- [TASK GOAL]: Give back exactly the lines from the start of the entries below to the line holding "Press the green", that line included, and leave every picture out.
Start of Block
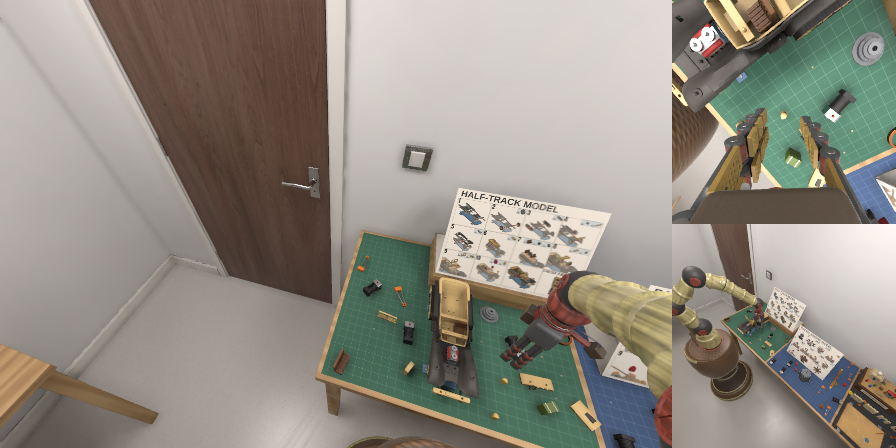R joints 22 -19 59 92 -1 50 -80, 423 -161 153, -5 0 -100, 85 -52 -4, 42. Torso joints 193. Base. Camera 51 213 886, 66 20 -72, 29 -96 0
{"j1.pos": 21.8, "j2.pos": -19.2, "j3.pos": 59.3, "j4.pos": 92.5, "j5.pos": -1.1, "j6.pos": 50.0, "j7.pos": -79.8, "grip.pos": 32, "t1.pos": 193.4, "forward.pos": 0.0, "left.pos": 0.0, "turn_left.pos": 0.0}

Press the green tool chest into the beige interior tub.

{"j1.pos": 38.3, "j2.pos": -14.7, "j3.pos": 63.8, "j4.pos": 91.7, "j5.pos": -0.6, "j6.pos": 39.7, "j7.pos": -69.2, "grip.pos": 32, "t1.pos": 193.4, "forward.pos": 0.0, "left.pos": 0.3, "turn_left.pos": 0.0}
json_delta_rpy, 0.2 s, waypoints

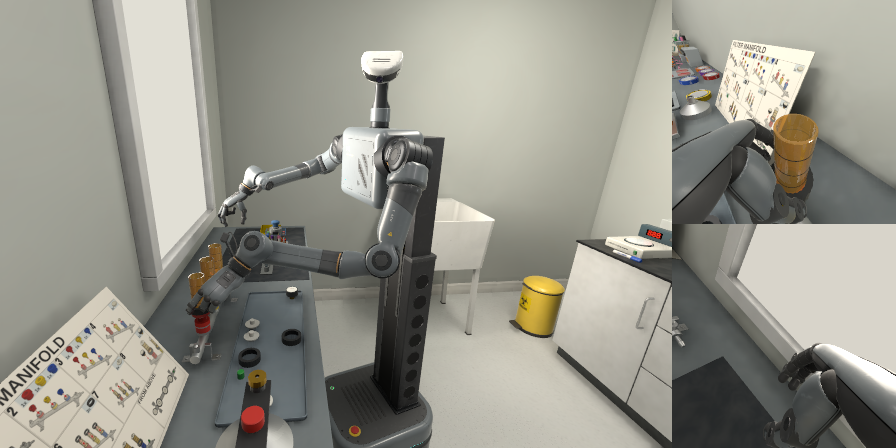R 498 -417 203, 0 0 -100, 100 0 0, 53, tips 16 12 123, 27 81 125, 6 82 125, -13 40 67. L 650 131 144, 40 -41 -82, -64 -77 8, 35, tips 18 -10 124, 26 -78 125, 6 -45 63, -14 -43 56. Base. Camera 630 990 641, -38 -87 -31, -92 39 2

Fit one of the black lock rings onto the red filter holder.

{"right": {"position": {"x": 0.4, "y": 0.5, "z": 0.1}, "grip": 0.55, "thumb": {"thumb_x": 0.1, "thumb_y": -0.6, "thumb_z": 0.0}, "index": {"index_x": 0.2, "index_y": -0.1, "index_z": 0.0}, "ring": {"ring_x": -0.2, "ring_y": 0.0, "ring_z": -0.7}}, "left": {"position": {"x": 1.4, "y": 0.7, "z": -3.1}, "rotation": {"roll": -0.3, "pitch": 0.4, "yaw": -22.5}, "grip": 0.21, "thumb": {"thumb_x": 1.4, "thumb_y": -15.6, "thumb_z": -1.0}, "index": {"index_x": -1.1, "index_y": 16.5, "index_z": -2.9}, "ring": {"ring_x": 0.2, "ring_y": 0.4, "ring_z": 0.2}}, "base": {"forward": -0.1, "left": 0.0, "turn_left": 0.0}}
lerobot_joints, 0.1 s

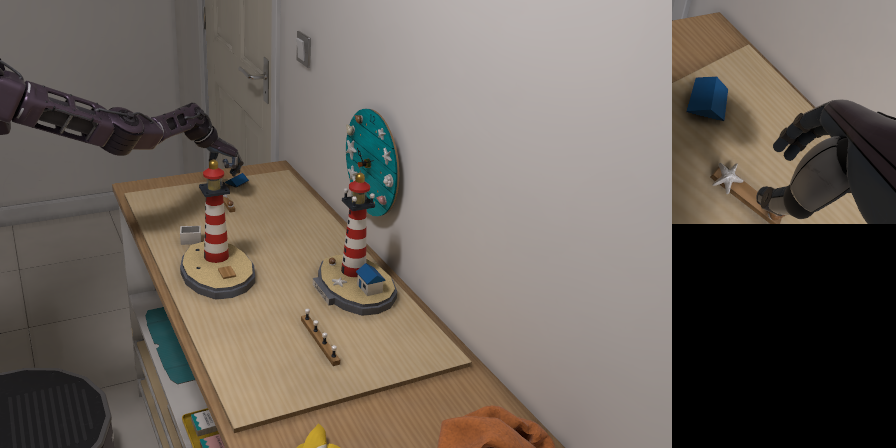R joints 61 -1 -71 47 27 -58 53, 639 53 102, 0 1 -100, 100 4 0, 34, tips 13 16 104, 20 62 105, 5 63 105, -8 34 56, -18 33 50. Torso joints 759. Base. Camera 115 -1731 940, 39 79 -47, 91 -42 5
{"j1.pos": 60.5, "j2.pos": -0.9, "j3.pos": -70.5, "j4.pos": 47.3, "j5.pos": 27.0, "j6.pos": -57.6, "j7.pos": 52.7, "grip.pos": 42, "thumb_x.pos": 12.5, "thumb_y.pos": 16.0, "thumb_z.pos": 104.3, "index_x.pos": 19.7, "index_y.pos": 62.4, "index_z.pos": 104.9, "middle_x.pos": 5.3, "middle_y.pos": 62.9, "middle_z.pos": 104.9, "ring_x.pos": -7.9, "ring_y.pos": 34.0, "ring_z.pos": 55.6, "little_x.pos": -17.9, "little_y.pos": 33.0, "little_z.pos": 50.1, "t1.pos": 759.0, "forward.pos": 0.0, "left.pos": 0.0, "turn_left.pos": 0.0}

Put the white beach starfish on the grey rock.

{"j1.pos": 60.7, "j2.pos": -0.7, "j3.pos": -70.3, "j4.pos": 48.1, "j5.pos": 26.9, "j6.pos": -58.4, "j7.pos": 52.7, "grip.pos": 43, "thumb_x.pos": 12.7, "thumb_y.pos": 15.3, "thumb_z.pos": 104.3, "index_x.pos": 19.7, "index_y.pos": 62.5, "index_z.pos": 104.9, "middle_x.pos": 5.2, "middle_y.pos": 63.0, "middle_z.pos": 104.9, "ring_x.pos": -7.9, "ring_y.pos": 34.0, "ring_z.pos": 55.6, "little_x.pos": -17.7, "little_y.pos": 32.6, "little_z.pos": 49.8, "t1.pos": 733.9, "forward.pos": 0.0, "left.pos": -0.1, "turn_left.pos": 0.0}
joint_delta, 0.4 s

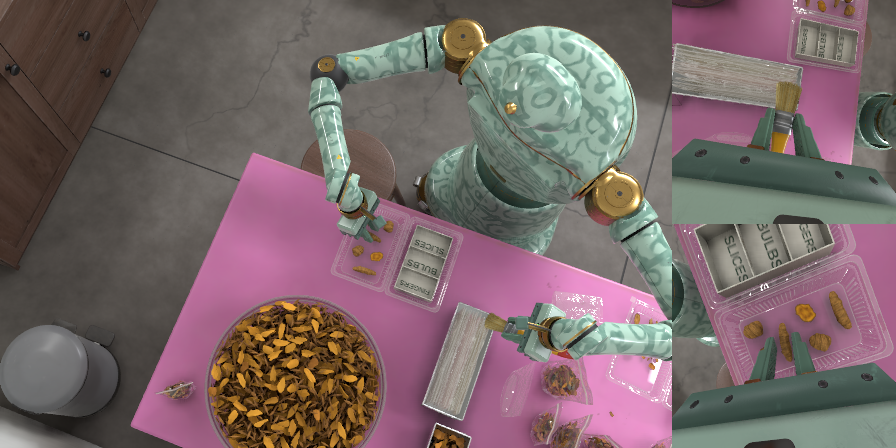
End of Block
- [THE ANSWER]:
R joints 22 -19 59 92 -1 50 -80, 423 -161 153, -5 0 -100, 85 -52 -4, 42. Torso joints 193. Base. Camera 51 213 886, 66 20 -72, 29 -96 0
{"j1.pos": 21.8, "j2.pos": -19.2, "j3.pos": 59.3, "j4.pos": 92.5, "j5.pos": -1.1, "j6.pos": 50.0, "j7.pos": -79.8, "grip.pos": 32, "t1.pos": 193.4, "forward.pos": 0.0, "left.pos": 0.0, "turn_left.pos": 0.0}

Press the green tool chest into the beige interior tub.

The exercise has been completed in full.